日豪サッカー新時代(QLD)第71回「目移り」

日豪サッカー新時代

第71回 目移り
文・植松久隆 Text: Taka Uematsu

ローカル・リーグの選手と共に写真に写る現役時代のシェーン・ステファヌット(左から3番目)(Photo: 筆者撮影)
ローカル・リーグの選手と共に写真に写る現役時代のシェーン・ステファヌット(左から3番目)(Photo: 筆者撮影)

Aリーグ終了と共にローカル・サッカーに足を運ぶ頻度が上がるのは毎年の常。先月、ブリスベン・プレミア・リーグ(BPL)のカパラバ所属の平山裕二(25)について書いた。そのカパラバに、もう1人興味深い選手がいるので、先日、改めてそのホーム・ゲームに足を運んだ。その選手はアハマド・アザウィ(21)。リーグ中堅クラブでMFながら得点王を争い、観戦した試合でも2得点の活躍を見せた。そんな彼については、またの機会に掘り下げる。

その試合でカパラバを打ち合いの末、4-6で敗ったのが、ホランドパーク・ホークス。そのチームで、後半だけでハットトリック、試合のMVPにも選ばれたの石本学(29)。前半は、チャンスを作ることに専念した感じの石本だったが、後半に入ってから、ゴール前右45度から豪快に叩き込むミドル・シュートなど大爆発。この石本は、来豪前には東北1部の強豪FCガンジュ岩手でレギュラーを張っていただけに、その実力は折り紙付き。大学卒業後3年間にFリーグ・エスポラーダ北海道に所属した経験もある変わり種は、今までの日本人選手には無いタイプの選手だけに今後もしっかりと追っていきたい。

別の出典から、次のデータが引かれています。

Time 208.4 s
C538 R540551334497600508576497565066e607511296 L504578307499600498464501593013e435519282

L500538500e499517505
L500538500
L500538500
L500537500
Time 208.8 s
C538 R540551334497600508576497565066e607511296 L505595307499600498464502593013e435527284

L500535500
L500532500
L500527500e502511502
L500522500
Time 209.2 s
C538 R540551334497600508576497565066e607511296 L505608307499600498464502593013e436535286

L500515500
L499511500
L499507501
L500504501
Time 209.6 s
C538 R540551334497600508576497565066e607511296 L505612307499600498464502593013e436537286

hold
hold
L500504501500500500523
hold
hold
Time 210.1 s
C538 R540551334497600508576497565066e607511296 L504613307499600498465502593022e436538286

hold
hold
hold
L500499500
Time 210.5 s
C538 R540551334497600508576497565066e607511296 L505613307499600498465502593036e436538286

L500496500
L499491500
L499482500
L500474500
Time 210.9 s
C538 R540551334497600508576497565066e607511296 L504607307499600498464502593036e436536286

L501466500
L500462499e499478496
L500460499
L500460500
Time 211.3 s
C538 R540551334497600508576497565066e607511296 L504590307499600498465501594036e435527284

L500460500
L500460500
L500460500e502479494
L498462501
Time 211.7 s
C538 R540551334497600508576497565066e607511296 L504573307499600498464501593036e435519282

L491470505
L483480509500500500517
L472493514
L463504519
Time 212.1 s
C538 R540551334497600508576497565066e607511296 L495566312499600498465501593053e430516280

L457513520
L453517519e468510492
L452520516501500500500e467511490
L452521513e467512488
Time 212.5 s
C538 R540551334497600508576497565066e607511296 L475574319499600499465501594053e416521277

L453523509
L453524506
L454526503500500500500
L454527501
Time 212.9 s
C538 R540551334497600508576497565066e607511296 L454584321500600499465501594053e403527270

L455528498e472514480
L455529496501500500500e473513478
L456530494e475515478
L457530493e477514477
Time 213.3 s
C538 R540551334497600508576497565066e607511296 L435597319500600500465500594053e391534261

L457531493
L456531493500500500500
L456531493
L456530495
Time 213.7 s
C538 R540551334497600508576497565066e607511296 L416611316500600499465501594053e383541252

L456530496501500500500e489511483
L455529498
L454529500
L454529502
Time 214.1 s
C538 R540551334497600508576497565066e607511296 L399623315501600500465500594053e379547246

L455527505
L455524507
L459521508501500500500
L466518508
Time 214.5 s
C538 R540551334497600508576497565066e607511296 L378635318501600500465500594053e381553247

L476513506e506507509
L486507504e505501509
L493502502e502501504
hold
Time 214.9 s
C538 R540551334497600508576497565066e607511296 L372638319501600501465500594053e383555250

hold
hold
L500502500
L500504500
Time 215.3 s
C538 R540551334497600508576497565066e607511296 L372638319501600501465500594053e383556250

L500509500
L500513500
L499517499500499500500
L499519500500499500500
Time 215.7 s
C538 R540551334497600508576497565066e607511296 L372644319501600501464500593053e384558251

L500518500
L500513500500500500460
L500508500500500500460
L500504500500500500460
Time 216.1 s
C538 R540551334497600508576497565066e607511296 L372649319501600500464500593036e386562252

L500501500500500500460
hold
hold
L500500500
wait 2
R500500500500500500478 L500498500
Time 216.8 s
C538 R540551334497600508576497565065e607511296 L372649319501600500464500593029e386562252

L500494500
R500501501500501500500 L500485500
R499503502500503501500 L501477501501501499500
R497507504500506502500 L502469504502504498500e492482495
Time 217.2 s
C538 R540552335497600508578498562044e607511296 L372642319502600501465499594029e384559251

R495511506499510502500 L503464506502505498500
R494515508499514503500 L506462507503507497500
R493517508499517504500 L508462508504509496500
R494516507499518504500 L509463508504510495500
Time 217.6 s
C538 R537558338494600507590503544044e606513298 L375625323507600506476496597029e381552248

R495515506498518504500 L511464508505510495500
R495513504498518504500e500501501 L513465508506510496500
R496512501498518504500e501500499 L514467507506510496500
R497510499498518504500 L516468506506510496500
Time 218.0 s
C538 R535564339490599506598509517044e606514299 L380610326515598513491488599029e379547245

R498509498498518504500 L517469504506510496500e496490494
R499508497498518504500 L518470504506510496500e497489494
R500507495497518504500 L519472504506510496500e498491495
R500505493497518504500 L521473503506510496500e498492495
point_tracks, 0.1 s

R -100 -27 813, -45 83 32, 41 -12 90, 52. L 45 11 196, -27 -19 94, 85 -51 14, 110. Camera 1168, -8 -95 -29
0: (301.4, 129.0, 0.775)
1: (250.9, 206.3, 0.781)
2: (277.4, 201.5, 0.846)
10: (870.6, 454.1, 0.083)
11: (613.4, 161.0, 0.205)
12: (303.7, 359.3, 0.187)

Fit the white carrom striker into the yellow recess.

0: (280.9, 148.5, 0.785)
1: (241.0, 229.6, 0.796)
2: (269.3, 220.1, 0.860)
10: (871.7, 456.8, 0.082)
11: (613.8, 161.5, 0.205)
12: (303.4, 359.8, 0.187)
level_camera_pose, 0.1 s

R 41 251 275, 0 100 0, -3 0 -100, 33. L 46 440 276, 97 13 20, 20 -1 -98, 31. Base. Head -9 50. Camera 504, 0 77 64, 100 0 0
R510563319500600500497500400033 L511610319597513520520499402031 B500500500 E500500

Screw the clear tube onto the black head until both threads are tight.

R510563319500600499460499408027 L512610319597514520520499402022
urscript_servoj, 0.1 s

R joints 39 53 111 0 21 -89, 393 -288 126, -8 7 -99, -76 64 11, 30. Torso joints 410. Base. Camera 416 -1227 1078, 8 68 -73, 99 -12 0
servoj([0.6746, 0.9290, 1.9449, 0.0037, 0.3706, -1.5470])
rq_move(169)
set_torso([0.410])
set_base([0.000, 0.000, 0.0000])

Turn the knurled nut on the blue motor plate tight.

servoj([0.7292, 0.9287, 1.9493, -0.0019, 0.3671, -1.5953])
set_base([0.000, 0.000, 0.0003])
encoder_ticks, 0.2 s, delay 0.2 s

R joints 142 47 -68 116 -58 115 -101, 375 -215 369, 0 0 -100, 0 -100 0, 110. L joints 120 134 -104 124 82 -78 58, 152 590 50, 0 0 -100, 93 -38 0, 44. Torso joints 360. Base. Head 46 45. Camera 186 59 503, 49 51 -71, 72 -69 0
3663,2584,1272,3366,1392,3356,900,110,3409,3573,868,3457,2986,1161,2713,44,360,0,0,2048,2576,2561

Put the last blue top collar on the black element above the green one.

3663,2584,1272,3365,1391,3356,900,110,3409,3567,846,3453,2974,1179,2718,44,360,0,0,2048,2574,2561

今季のローカル・サッカーで面白いのは、ブリスベン・ロアを退団した実績のある選手が相次いでローカルに活躍の場を移したこと。ロアの黄金期を支えた元豪州代表DFシェーン・ステファヌット(36)のNPL(QLD州1部・豪州2部相当)のオリンピックとの契約には驚かされた。いったん現役引退を発表していた彼が、NPLでここ数年低迷気味の名門復活に力を貸すために“現役復帰”とは面白い。元ロアのチームメイトのマット・マンディ(29)や、けがから復帰した伊藤和也(29)などの有力選手と共に若いチームを前半の絶不調から立て直すのに大ベテランがひと肌脱ぐことになった。

もう1人は、ジャン・カルロス・ソロサーノ(28)。貴重な控えとしてロアに貢献してきたFWも遂に戦力外でチームを去った。オージーのガールフレンドとのこの国での生活に愛着を持つ彼は、ブリスベンに残ることを選び、異例ともいえるBPL(3部相当)のロッチデールと契約。既に試合にも出場している彼が、今後の残りシーズンでBPLの古豪でどこまで暴れられるか、こちらも目が離せない。

今季のQLDローカル・サッカー、見どころが多すぎて目移りする――それはそれで、うれしい悩みだ。


【うえまつの独り言】
豪州のイングランド戦遠征はユーロ本選を控えたイングランドの地力の前に勝ちきれず0-1。ギリシャとのホーム2連戦は1勝1敗と痛み分けも、欧州の強豪と差の無い試合でアジア最終予選への準備は順調だ。